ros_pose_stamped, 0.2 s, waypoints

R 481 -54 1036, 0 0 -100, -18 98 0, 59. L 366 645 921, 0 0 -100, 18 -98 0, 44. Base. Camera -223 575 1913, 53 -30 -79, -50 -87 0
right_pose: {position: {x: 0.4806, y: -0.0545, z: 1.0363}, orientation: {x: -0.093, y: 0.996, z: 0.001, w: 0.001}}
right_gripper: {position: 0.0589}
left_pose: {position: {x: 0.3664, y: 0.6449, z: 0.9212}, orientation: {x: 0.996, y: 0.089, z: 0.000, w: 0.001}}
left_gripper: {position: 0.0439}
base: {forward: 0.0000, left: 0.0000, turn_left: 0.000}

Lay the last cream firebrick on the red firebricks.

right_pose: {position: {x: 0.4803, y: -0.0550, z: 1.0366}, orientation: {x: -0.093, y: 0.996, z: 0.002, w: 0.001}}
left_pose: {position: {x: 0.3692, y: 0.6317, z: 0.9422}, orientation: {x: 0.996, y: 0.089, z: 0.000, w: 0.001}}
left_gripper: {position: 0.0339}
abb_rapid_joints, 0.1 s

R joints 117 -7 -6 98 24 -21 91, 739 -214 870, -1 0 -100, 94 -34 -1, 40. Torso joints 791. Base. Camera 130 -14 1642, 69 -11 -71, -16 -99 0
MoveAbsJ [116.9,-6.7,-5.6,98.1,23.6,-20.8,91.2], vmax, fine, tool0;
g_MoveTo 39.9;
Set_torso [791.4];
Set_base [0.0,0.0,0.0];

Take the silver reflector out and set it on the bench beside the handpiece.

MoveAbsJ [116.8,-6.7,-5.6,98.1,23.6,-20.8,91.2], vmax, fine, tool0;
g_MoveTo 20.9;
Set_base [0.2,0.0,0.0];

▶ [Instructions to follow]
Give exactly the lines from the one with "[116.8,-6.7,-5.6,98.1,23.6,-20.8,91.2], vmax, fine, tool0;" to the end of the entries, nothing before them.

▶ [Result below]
MoveAbsJ [116.8,-6.7,-5.6,98.1,23.6,-20.8,91.2], vmax, fine, tool0;
g_MoveTo 20.9;
Set_base [0.2,0.0,0.0];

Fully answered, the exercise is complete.